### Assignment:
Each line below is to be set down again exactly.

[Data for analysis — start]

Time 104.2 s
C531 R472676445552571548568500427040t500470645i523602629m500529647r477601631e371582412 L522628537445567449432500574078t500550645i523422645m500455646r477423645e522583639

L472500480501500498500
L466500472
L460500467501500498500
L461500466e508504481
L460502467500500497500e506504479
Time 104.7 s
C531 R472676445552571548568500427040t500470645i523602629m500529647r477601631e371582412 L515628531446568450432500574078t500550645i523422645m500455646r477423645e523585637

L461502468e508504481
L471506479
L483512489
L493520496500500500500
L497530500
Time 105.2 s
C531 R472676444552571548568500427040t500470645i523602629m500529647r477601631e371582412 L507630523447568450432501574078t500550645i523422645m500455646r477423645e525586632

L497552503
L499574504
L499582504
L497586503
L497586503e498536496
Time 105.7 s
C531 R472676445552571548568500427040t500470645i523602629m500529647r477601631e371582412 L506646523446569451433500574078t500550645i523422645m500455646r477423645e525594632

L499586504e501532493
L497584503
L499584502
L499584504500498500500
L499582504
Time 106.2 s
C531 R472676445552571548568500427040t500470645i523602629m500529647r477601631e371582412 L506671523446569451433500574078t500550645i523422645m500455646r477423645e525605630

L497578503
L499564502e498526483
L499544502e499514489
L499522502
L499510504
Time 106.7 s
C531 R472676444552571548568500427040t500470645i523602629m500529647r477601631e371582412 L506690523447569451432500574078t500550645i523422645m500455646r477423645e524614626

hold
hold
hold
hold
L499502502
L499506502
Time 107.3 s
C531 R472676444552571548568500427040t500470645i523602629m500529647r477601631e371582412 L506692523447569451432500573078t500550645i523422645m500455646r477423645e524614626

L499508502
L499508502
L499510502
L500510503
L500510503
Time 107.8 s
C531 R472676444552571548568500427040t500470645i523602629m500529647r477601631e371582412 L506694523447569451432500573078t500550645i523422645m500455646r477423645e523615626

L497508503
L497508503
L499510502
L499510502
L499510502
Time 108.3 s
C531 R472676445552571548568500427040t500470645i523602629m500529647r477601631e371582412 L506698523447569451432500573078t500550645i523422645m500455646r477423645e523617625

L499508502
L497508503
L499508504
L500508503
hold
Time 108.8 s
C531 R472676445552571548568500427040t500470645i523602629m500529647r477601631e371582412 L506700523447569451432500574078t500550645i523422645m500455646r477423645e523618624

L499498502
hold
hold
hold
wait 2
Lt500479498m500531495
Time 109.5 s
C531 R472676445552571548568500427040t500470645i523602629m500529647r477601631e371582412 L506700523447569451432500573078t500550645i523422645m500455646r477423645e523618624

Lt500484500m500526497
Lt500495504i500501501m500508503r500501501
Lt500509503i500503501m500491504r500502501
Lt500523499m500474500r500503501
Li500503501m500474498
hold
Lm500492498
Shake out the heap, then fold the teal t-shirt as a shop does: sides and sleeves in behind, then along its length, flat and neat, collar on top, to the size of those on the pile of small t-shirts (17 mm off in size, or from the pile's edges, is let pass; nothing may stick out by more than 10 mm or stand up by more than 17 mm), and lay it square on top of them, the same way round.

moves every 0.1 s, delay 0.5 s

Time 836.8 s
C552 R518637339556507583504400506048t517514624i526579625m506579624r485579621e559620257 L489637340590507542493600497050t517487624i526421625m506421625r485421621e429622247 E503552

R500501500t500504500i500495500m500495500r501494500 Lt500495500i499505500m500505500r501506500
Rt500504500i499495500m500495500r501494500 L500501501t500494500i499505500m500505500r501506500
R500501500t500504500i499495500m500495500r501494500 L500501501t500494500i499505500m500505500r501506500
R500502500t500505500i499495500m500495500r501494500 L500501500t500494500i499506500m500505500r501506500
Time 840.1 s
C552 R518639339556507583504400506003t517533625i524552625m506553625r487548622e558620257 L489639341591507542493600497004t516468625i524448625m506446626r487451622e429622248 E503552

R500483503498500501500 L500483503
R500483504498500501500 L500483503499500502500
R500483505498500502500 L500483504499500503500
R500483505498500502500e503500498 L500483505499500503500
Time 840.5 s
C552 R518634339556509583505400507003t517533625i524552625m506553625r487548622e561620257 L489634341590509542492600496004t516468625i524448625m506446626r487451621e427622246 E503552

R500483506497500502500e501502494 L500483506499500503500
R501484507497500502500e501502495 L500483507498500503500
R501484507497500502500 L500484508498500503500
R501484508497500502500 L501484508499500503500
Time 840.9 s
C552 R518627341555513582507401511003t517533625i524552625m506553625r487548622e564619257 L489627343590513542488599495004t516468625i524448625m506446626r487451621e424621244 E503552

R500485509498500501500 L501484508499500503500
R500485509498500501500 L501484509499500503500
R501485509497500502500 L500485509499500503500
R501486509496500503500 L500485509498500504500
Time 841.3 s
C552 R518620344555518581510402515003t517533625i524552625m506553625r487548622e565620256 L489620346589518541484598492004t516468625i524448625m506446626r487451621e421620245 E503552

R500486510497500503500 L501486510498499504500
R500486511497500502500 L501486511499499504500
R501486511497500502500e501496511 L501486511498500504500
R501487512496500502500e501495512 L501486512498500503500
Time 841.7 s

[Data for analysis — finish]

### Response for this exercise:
Time 104.2 s
C531 R472676445552571548568500427040t500470645i523602629m500529647r477601631e371582412 L522628537445567449432500574078t500550645i523422645m500455646r477423645e522583639

L472500480501500498500
L466500472
L460500467501500498500
L461500466e508504481
L460502467500500497500e506504479
Time 104.7 s
C531 R472676445552571548568500427040t500470645i523602629m500529647r477601631e371582412 L515628531446568450432500574078t500550645i523422645m500455646r477423645e523585637

L461502468e508504481
L471506479
L483512489
L493520496500500500500
L497530500
Time 105.2 s
C531 R472676444552571548568500427040t500470645i523602629m500529647r477601631e371582412 L507630523447568450432501574078t500550645i523422645m500455646r477423645e525586632

L497552503
L499574504
L499582504
L497586503
L497586503e498536496
Time 105.7 s
C531 R472676445552571548568500427040t500470645i523602629m500529647r477601631e371582412 L506646523446569451433500574078t500550645i523422645m500455646r477423645e525594632

L499586504e501532493
L497584503
L499584502
L499584504500498500500
L499582504
Time 106.2 s
C531 R472676445552571548568500427040t500470645i523602629m500529647r477601631e371582412 L506671523446569451433500574078t500550645i523422645m500455646r477423645e525605630

L497578503
L499564502e498526483
L499544502e499514489
L499522502
L499510504
Time 106.7 s
C531 R472676444552571548568500427040t500470645i523602629m500529647r477601631e371582412 L506690523447569451432500574078t500550645i523422645m500455646r477423645e524614626

hold
hold
hold
hold
L499502502
L499506502
Time 107.3 s
C531 R472676444552571548568500427040t500470645i523602629m500529647r477601631e371582412 L506692523447569451432500573078t500550645i523422645m500455646r477423645e524614626

L499508502
L499508502
L499510502
L500510503
L500510503
Time 107.8 s
C531 R472676444552571548568500427040t500470645i523602629m500529647r477601631e371582412 L506694523447569451432500573078t500550645i523422645m500455646r477423645e523615626

L497508503
L497508503
L499510502
L499510502
L499510502
Time 108.3 s
C531 R472676445552571548568500427040t500470645i523602629m500529647r477601631e371582412 L506698523447569451432500573078t500550645i523422645m500455646r477423645e523617625

L499508502
L497508503
L499508504
L500508503
hold
Time 108.8 s
C531 R472676445552571548568500427040t500470645i523602629m500529647r477601631e371582412 L506700523447569451432500574078t500550645i523422645m500455646r477423645e523618624

L499498502
hold
hold
hold
wait 2
Lt500479498m500531495
Time 109.5 s
C531 R472676445552571548568500427040t500470645i523602629m500529647r477601631e371582412 L506700523447569451432500573078t500550645i523422645m500455646r477423645e523618624

Lt500484500m500526497
Lt500495504i500501501m500508503r500501501
Lt500509503i500503501m500491504r500502501
Lt500523499m500474500r500503501
Li500503501m500474498
hold
Lm500492498
Shake out the heap, then fold the teal t-shirt as a shop does: sides and sleeves in behind, then along its length, flat and neat, collar on top, to the size of those on the pile of small t-shirts (17 mm off in size, or from the pile's edges, is let pass; nothing may stick out by more than 10 mm or stand up by more than 17 mm), and lay it square on top of them, the same way round.

moves every 0.1 s, delay 0.5 s

Time 836.8 s
C552 R518637339556507583504400506048t517514624i526579625m506579624r485579621e559620257 L489637340590507542493600497050t517487624i526421625m506421625r485421621e429622247 E503552

R500501500t500504500i500495500m500495500r501494500 Lt500495500i499505500m500505500r501506500
Rt500504500i499495500m500495500r501494500 L500501501t500494500i499505500m500505500r501506500
R500501500t500504500i499495500m500495500r501494500 L500501501t500494500i499505500m500505500r501506500
R500502500t500505500i499495500m500495500r501494500 L500501500t500494500i499506500m500505500r501506500
Time 840.1 s
C552 R518639339556507583504400506003t517533625i524552625m506553625r487548622e558620257 L489639341591507542493600497004t516468625i524448625m506446626r487451622e429622248 E503552

R500483503498500501500 L500483503
R500483504498500501500 L500483503499500502500
R500483505498500502500 L500483504499500503500
R500483505498500502500e503500498 L500483505499500503500
Time 840.5 s
C552 R518634339556509583505400507003t517533625i524552625m506553625r487548622e561620257 L489634341590509542492600496004t516468625i524448625m506446626r487451621e427622246 E503552

R500483506497500502500e501502494 L500483506499500503500
R501484507497500502500e501502495 L500483507498500503500
R501484507497500502500 L500484508498500503500
R501484508497500502500 L501484508499500503500
Time 840.9 s
C552 R518627341555513582507401511003t517533625i524552625m506553625r487548622e564619257 L489627343590513542488599495004t516468625i524448625m506446626r487451621e424621244 E503552

R500485509498500501500 L501484508499500503500
R500485509498500501500 L501484509499500503500
R501485509497500502500 L500485509499500503500
R501486509496500503500 L500485509498500504500
Time 841.3 s
C552 R518620344555518581510402515003t517533625i524552625m506553625r487548622e565620256 L489620346589518541484598492004t516468625i524448625m506446626r487451621e421620245 E503552

R500486510497500503500 L501486510498499504500
R500486511497500502500 L501486511499499504500
R501486511497500502500e501496511 L501486511498500504500
R501487512496500502500e501495512 L501486512498500503500
Time 841.7 s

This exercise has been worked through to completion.